What is the Vision Framework, and what capabilities does it offer?
-The Vision Framework provides APIs to bring machine learning to apps for tasks such as person and object detection, body and hand pose tracking, and trajectory analysis. It runs entirely on-device, offering secure and high-performance computer vision capabilities across multiple Apple platforms including iOS, macOS, iPadOS, tvOS, and visionOS.
What are the new APIs introduced in this video?
-This video introduces two new APIs: RecognizeDocumentsRequest for structured document understanding, and DetectLensSmudgeRequest for identifying photos taken with a smudged camera lens.
What problem does the RecognizeDocumentsRequest API solve?
-RecognizeDocumentsRequest solves the problem of extracting structured information from documents. It can detect elements like tables, lists, and paragraphs, and can also identify important information such as phone numbers, email addresses, and URLs, making it easier for developers to parse documents with fewer lines of code.
How does the RecognizeDocumentsRequest API improve document processing compared to RecognizeTextRequest?
-While RecognizeTextRequest only extracts text lines, RecognizeDocumentsRequest recognizes the structure of the document, including tables, paragraphs, and other elements, allowing for more accurate parsing and extraction of structured data like rows in a table.
Can you explain how the DocumentObservation works in RecognizeDocumentsRequest?
-DocumentObservation is the result returned by RecognizeDocumentsRequest. It provides a hierarchical structure of the document, containing text, tables, lists, and barcodes, allowing developers to easily access and extract structured data like rows and columns from tables.
How does the DetectLensSmudgeRequest help improve image quality in apps?
-DetectLensSmudgeRequest detects if an image is taken with a smudged camera lens, which can degrade image quality. By using this API, developers can prompt users to clean their lens or take a different photo, ensuring only high-quality images are processed.

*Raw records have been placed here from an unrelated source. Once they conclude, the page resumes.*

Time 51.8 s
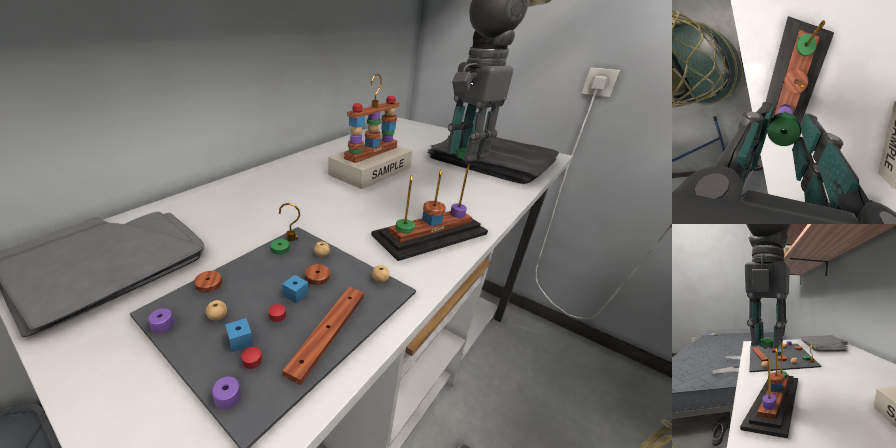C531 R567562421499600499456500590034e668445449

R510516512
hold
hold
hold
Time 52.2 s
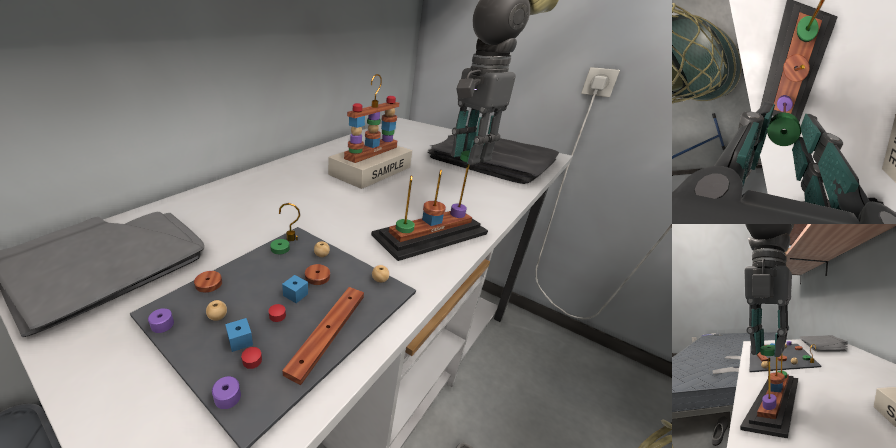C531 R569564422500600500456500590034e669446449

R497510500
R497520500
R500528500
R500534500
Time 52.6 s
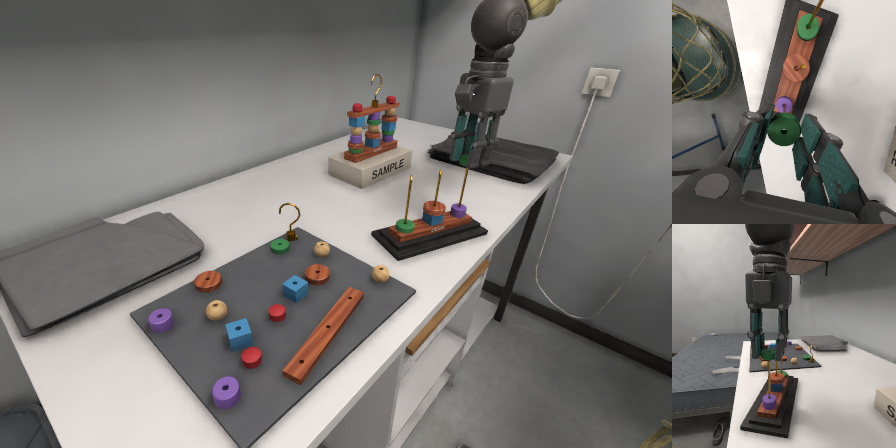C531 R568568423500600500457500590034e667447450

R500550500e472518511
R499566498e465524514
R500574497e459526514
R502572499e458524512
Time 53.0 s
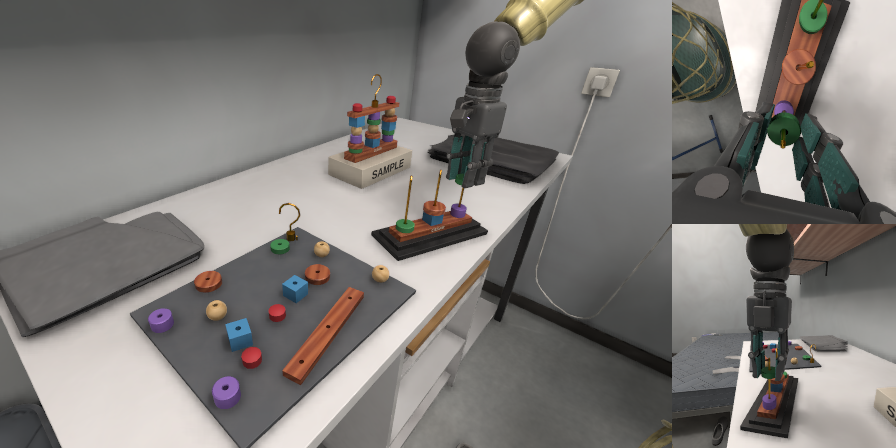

What kind of data does the DetectLensSmudgeRequest provide?
-The DetectLensSmudgeRequest produces a smudge observation with a confidence score between 0 and 1. The score indicates the probability that the image is smudged, with higher scores suggesting a higher likelihood of smudging.
How can developers handle low-quality images detected by DetectLensSmudgeRequest?
-Developers can filter out poor-quality images by comparing the smudge observation's confidence score to a predefined threshold. By adjusting this threshold, developers can control how strict the filter is for rejecting smudged images.
What other APIs can be used in combination with DetectLensSmudgeRequest to evaluate image quality?
-Developers can use DetectFaceCaptureQualityRequest to assess the quality of face captures or CalculateImageAestheticScoresRequest to evaluate the overall aesthetic quality of an image, particularly when no faces are detected.
What is the significance of the updated hand pose detection model in the Vision Framework?
-The updated hand pose detection model in Vision provides improved accuracy, reduced memory usage, and lower latency. It still detects 21 joints in the hand but requires retraining any existing hand pose or action classifiers to align with the new model's joint locations.